Files
new-orphan-wells/docs/database-schema.md

247 lines
12 KiB
Markdown
Raw Blame History

This file contains ambiguous Unicode characters
This file contains Unicode characters that might be confused with other characters. If you think that this is intentional, you can safely ignore this warning. Use the Escape button to reveal them.
# Database Schema Reference
**Database:** `orphaned_wells`
**Engine:** PostgreSQL 18 with PostGIS
**Connection:** `psql -U postgres -h localhost -d orphaned_wells`
**Last updated:** March 2026
---
## Tables
### `wells`
Primary data table. 117,672 documented unplugged orphaned wells across 27 U.S. states.
Source: USGS DOW Dataset (Grove & Merrill 2022).
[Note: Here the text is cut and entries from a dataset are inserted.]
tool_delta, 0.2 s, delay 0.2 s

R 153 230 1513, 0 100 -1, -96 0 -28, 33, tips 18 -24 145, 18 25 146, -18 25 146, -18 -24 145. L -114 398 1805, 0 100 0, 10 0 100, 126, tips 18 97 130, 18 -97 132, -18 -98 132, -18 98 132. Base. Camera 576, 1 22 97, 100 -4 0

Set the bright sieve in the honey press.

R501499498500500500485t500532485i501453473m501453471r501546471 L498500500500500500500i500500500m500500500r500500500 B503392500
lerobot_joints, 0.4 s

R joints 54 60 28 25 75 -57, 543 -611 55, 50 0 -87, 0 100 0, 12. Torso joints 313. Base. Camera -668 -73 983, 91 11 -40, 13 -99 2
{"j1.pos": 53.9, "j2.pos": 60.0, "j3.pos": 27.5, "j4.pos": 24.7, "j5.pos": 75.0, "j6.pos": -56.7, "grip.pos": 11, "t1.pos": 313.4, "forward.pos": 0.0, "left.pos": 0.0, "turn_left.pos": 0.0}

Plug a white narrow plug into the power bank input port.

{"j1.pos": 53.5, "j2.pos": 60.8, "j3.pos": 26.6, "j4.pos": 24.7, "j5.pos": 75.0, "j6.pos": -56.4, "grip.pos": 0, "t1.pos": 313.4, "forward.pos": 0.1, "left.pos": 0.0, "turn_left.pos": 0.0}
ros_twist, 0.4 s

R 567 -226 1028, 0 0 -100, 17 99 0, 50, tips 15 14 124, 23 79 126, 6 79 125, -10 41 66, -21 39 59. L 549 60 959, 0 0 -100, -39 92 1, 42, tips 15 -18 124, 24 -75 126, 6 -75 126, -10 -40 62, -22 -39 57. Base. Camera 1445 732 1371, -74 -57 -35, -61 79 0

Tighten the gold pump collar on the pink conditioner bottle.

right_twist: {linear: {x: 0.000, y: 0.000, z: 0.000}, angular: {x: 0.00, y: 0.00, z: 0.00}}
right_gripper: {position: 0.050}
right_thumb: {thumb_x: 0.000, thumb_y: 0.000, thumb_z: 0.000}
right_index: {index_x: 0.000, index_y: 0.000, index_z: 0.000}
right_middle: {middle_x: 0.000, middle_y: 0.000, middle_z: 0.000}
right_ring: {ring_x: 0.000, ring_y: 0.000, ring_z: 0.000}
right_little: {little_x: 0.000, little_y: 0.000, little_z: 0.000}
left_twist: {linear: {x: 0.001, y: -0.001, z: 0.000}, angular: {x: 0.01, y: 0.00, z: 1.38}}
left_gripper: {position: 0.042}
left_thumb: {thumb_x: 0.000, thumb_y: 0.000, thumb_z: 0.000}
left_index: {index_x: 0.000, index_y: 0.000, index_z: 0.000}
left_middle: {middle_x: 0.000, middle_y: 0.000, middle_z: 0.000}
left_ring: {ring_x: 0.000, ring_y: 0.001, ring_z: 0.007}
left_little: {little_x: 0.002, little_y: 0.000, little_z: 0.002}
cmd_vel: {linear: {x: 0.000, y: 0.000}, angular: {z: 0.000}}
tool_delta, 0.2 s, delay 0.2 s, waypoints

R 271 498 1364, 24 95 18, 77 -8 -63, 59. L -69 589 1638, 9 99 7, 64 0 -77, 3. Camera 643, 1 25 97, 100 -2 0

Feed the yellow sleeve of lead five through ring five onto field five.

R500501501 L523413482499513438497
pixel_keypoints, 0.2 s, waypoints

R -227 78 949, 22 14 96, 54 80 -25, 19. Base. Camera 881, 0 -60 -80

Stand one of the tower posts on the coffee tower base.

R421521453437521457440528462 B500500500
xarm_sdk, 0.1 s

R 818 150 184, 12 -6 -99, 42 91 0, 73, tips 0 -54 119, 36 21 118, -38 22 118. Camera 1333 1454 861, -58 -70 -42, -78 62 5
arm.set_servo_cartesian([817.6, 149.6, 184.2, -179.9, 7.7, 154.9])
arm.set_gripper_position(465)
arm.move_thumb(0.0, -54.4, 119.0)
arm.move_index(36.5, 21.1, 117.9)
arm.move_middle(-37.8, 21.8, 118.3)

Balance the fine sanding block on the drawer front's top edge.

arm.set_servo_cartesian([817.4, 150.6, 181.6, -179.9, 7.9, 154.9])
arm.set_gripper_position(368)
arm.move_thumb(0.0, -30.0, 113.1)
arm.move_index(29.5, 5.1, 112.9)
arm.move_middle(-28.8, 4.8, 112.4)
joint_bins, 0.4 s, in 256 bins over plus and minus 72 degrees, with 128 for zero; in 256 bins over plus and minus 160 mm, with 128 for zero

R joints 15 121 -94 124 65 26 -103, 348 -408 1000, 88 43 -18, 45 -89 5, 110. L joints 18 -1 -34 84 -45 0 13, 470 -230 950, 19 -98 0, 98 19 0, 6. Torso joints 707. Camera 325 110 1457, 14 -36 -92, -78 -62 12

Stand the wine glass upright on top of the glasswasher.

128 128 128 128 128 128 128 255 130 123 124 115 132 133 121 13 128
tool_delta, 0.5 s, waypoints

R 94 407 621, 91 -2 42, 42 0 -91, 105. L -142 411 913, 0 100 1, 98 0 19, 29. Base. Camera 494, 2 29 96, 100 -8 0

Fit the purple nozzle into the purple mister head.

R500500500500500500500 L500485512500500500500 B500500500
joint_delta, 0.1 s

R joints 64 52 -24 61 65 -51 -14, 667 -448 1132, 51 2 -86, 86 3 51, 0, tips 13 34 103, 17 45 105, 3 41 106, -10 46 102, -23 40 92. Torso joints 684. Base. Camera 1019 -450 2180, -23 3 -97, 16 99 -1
Geometry loaded from shapefile, reprojected to EPSG:4326.
| Column | Type | Description |
|---|---|---|
| `gid` | integer | Primary key (auto) |
| `api_number` | varchar | 14-digit API well number (stripped of `API:` prefix) |
| `state` | varchar | Full state name (from USGS source data) |
| `county` | varchar | County name (from USGS source data) |
| `well_name` | varchar | Well name — typically operator + lease name |
| `well_number` | varchar | Order within lease/operator permit sequence |
| `type` | varchar | Raw well type as reported by state agency (119 distinct values) |
| `well_type_normalized` | text | Canonical type: Oil, Gas, Oil & Gas, Injection/Disposal, Dry/Exploratory, Water/Brine, Coalbed Methane, Enhanced Recovery, Gas Storage, Observation/Monitor, Other/Administrative, Unknown/Unspecified |
| `status` | varchar | Well status as reported by state agency |
| `latitude` | numeric | State-provided latitude (decimal degrees, NAD83/WGS84) |
| `longitude` | numeric | State-provided longitude (decimal degrees, NAD83/WGS84) |
| `principal_meridian` | varchar | PLSS principal meridian |
| `township` | numeric | PLSS township number |
| `t_dir` | varchar | Township direction (N/S) |
| `range` | numeric | PLSS range number |
| `r_dir` | varchar | Range direction (E/W) |
| `section` | numeric | PLSS section (136; some LA wells non-standard) |
| `qtr` | varchar | PLSS quarter section (¼ sq mi) |
| `qtr_qtr` | varchar | PLSS quarter-quarter section (1/16 sq mi) |
| `qtr_qtr_qtr` | varchar | PLSS quarter-quarter-quarter (1/64 sq mi) |
| `source` | varchar | State agency that provided the data |
| `data_file_date` | date | Date data was last updated by source agency |
| `well_info_notes` | varchar | Additional well information from source |
| `location_notes` | varchar | Location/coordinate methodology notes |
| `other_notes` | varchar | Other notes (often includes status date) |
| `geom` | geometry(Point, 4326) | PostGIS point in WGS84 |
| `state_fips` | char(2) | 2-digit Census FIPS state code |
| `tract_geoid` | char(11) | 11-digit Census tract FIPS (join key to ACS) |
| `tract_name` | text | Census tract label (e.g., "Census Tract 2048") |
| `county_fips` | char(3) | 3-digit Census county FIPS |
| `county_name` | text | County name from 2021 TIGER/Line |
| `state_usps` | char(2) | 2-letter USPS state abbreviation (from spatial join) |
| `tract_aland_m2` | bigint | Tract land area in square meters |
| `tract_awater_m2` | bigint | Tract water area in square meters |
**Indexes:** `api_number`, `state`, `state_fips`, `state_usps`, `county_fips`, `tract_geoid`, `well_type_normalized`, `geom` (GIST)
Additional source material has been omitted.